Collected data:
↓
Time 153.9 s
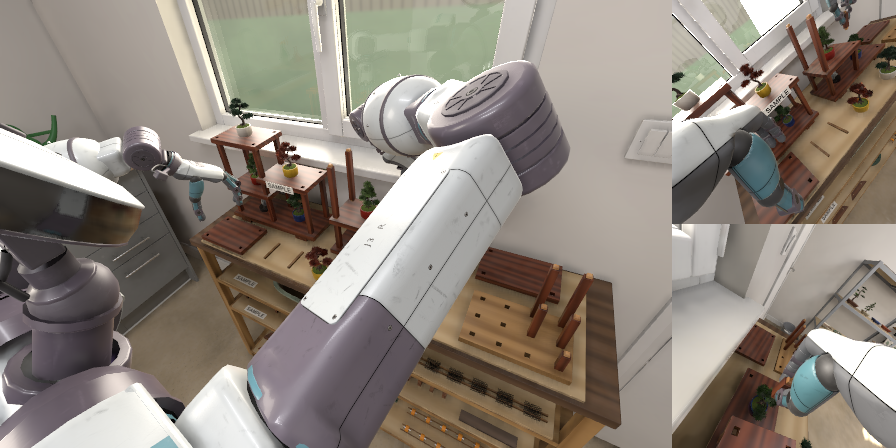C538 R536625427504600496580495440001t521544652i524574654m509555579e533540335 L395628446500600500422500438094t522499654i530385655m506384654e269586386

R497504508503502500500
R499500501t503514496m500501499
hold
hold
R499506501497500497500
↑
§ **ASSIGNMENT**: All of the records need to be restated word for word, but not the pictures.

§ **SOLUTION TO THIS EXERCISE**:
Time 153.9 s
C538 R536625427504600496580495440001t521544652i524574654m509555579e533540335 L395628446500600500422500438094t522499654i530385655m506384654e269586386

R497504508503502500500
R499500501t503514496m500501499
hold
hold
R499506501497500497500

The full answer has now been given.